ISSUE #235: Punishing Tourists Won't Save Aspen (11/22/22)
My former colleague Roger Marolt recently penned an op-ed in support of ballot measure 2A, “the STR tax.” Marolt is surely feeling his oats today because the Aspen electorate overwhelmingly approved the measure. In his eyes, this special excise tax on renters of private residential property is what is needed to save our town.
According to Marolt, this 5% - 10% addition to Aspen’s 11.3% nightly sales tax rate will not only bolster our subsidized housing coffers, it will send a message to our visitors “that they create immediate negative impacts on our town while they are here that need to be mitigated.” It’s not visitors who stay in hotels who do this, just the ones who stay in condominiums, apparently, including those that were built and have functioned as traditional tourist accommodations for the past 50 years. He posits that “visitors to Aspen could have the most positive impact by not vacationing here at all.”
Now remember, Marolt is from Aspen. He has never lived anywhere else. Therefore, his limited worldview and frame of reference are exceedingly narrow. He is obsessed with nostalgia and wants nothing more than for Aspen to return to what it was half a century ago. Lamenting that Aspen has become a resort and is no longer what he considers “a town,” Marolt believes that to make Aspen a “real town” again, we need to “get rid of second homeowners.”
He also believes “a real town has more than half its residential units occupied by people who work in town.” But he neglects to identify just what kind of “work” qualifies.

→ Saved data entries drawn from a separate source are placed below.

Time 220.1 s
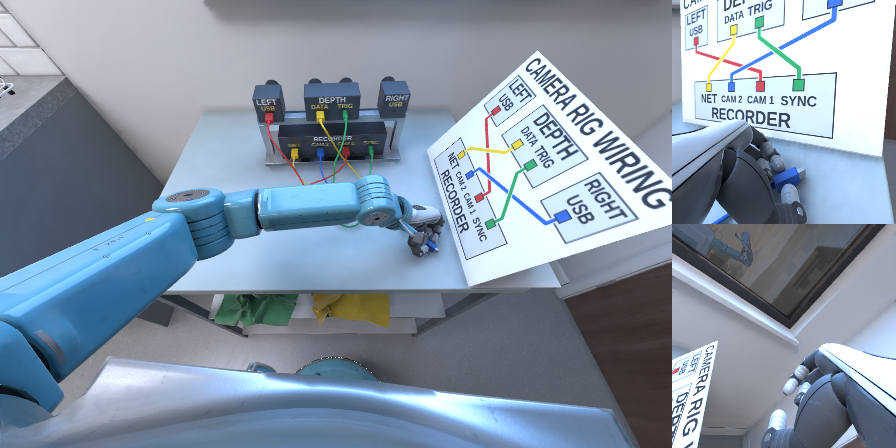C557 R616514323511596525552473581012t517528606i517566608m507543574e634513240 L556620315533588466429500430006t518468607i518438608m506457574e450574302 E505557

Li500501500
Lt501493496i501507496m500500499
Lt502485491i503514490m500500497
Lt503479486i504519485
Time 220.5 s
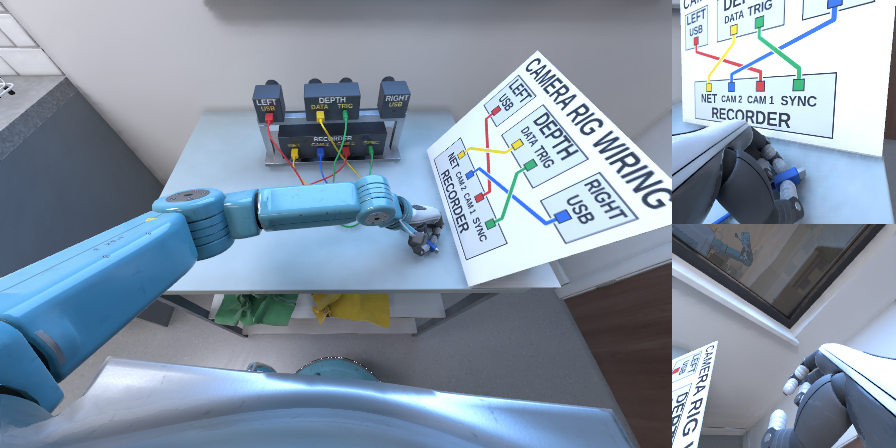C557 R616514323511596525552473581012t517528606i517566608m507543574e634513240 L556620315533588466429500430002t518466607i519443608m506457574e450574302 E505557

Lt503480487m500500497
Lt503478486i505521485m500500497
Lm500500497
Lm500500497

I assume he means people who live in subsidized housing. He probably thinks all those folks actually “work in town.” (They don’t.)
Marolt is clearly confused. He has wrongly placed blame for the negative impacts of recent growth squarely on our visitors. I get it, he doesn’t like that our roads are clogged with workers who drive in every day and is frustrated by what he hears about businesses desperate for employees. But he wrongly assumes the Highway 82 road warriors are coming solely to service tourists and second homeowners. He ignores the fact that the more full-time residents we subsidize, the more nurses and doctors and teachers and police and waiters and bartenders we need on a 24/7/365 basis. The system is stressed. I can’t argue there. But we also can’t ignore the dramatic impacts of massive growth of our full-time population, including in the subsidized housing ranks, which are far greater than seasonal tourism. In short, the problem is us.
2A passed. But despite its projected revenue stream, we have zero plans to house actual workers. Instead, we’re building subsidized two- and three-bedroom units, to be filled with full-time families who will place even more demand for services on the community and resort workforce without participating in either. Everyone knows, once in the APCHA system, it’s time to “work remote” for a better paycheck and the purchasing power for that second home in Moab or Palm Springs or France to rent out as an income-producing STR. (How ironic.)
So, as we lambaste and heavily tax a critical segment of our tourism economy ostensibly to return Aspen to the locals, will this actually save us? Hardly. We have become so distracted by our labor shortage that we’ve justified a punitive money-grab to build more housing for the wrong people. And somehow, we try to convince ourselves that this growth isn’t growth at all. Only visitors and tourists cause that.
Whether we are a town or a resort is not what we should be focused on. (Can’t we be both?) Nor should we be intentionally crippling our economic engine.
The fact is, demand for subsidized housing in Aspen is essentially unlimited, as is demand for any valuable good provided at a price far lower than its free market equivalent. We should acknowledge that our economy relies on tourism, and embrace it. Then focus on what that economy needs - workers – not what the end users of subsidized housing want. In a free market system, we are programmed to prioritize demand from the consumer perspective, but our housing program is not the free market so the consumer demand approach is all wrong. We have been focused entirely on households desiring subsidized housing, not services requiring workers. This is precisely why we are not housing enough of them.
We have a labor shortage, not a housing one. Instead of trying to house the workers we actually need, we are housing people who simply want to live in Aspen affordably. They are not the same. And all growth is growth, the impacts of which are bad for everyone. Acknowledging this is what will really save our town.
Then we can focus on our actual customers: the visitors who make it all possible.
Marolt is clearly angry and frustrated, but his ire is misdirected. It’s time to get our priorities straight. The last time Aspen was only a town and not a resort, it was the 1930s, and it was a ghost town. Careful what you wish for.